Search code examples
pythongrammarabstract-syntax-treebnfcode-documentation

How many BNF-like grammar specifications does Python have?


There are at least 3 grammar-like specifications within the Python 3.9.1 reference documents 'library-3.9.1.pdf' and 'reference-3.9.1.pdf' (aka https://docs.python.org/3.9/library/ast.html and https://docs.python.org/3.9/reference/grammar.html).

There is the "abstract grammar" library-3.9.1.pdf, page 1895 that looks like this:

-- ASDL's 4 builtin types are:
-- identifier, int, string, constant

module Python
{
    mod = Module(stmt* body, type_ignore* type_ignores)
        | Interactive(stmt* body)
        | Expression(expr body)
        | FunctionType(expr* argtypes, expr returns)
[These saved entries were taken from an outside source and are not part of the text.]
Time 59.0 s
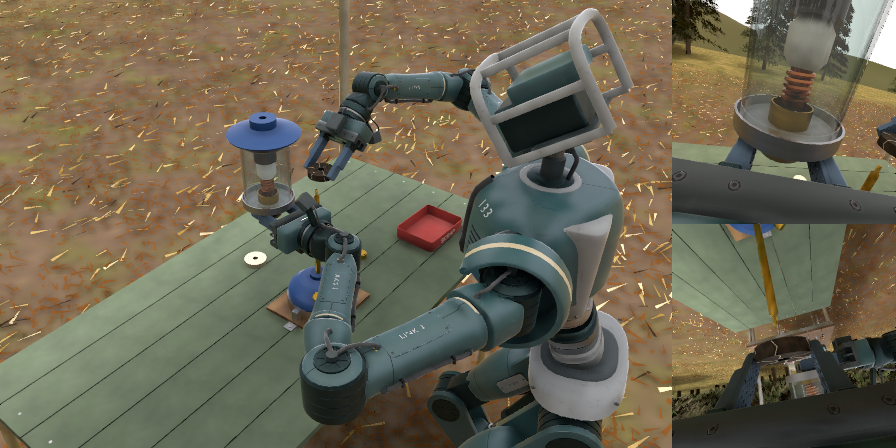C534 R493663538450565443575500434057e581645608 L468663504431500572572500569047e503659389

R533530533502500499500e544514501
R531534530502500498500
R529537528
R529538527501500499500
    stmt = FunctionDef(identifier name, arguments args,
                       stmt* body, expr* decorator_list, expr? returns,
                       string? type_comment)
          | AsyncFunctionDef(identifier name, arguments args,
                             stmt* body, expr* decorator_list, expr? returns,
                             string? type_comment)
...

There is the "PEG grammar for Python"/"full grammar specification" ("a mixture of EBNF and PEG") (reference-3.9.1.pdf, Chapter 10, pages 111-120 that looks like this:

# type_expressions allow */** but ignore them
type_expressions:
    | ','.expression+ ',' '*' expression ',' '**' expression 
    | ','.expression+ ',' '*' expression 
    | ','.expression+ ',' '**' expression 
    | '*' expression ',' '**' expression 
    | '*' expression 
    | '**' expression 
    | ','.expression+ 

statements: statement+ 
statement: compound_stmt  | simple_stmts
...

And there are various snippets of "BNF notation" that are "used to describe syntax, not lexical analysis" sprinkled about eg., reference-3.9.1.pdf, pages 65-108 that look like this:

comprehension ::=  assignment_expression comp_for
comp_for      ::=  ["async"] "for" target_list "in" or_test [comp_iter]
comp_iter     ::=  comp_for | comp_if
comp_if       ::=  "if" or_test [comp_iter]

This last bit of "BNF notation" seems the most useful for my purposes, and looks very similar to the "full grammar specification", but it defines all sorts of syntactic types (like e.g. "assignment_expression" and "comp_iter" (reference-3.9.1.pdf, page 67)) which aren't mentioned in either the "full grammar specification" or the "abstract grammar".

What is the relationship between all of these, and, more importantly, is the "BNF notation" that is "used to describe syntax" an actual specification of some sort, or just being used for exposition within the reference document? And, if it is an actual specification, where might it be found, i.e. as a single file that can be conveniently parsed?

Regards!


Solution

  • The grammar used to build Python isn't on your list at all. You can find it in the source bundle as Grammar/python.gram. Note that it has five different start symbols for different compilation contexts (complete files, interactive input, single expressions, etc.), although most of the grammar is shared. This grammar is actually used by the parser generator to produce the parser actually used by the CPython implementation, so it describes perfectly the inputs accepted by the concrete Python interpreter (of course, subject to change in future versions). As noted in the comments near the top of the file, the syntax of the grammar file itself are defined in a PEP.

    But it's not necessarily useful for documentary purposes, and it is not definitive in the sense that it defines the language, in the sense that one might expect from a language standard. Python is not really standardized, so it might be unreasonable to ask for a definitive reference grammar. But the grammar scattered through the Python reference manual is probably as close as you're going to get. Those productions are for expository purposes, though, and they need to be considered along with the accompanying narrative text. (That's generally true of reference grammars, even for standardized grammars, because a context-free grammar cannot capture all the syntactic aspects of any real-life programming language, possibly with a couple of exceptions. So it's usual that the reference grammar for a language will accept a superset of the set of valid programs, and the narrative in the standard provides additional constraints which cannot be expressed in a CFG.)

    The collected grammar at the end of the reference manual is supposedly a summary of the snippets, but as I understand it, it's generated mechanically from the python.gram file. So it's possible that there are divergences between it and the language described in the manual.

    The abstract grammar listed in the ast module documentation actually defines the structure of the abstract syntax tree, so it's not a grammar at all in the usual sense (i.e. a description of a linear sequence of symbols) but rather a collection of structure definitions, each one describing the nature of a typed node in the abstract syntax tree. It corresponds directly to the objects you'll find in an AST built with the ast module, but it doesn't attempt to constrain the syntax of a program being parsed. The text in the library reference is the contents of an actual source file, Parser/Python.asdl, which is mechanically processed into declarations and code used by the CPython parser to produce an AST.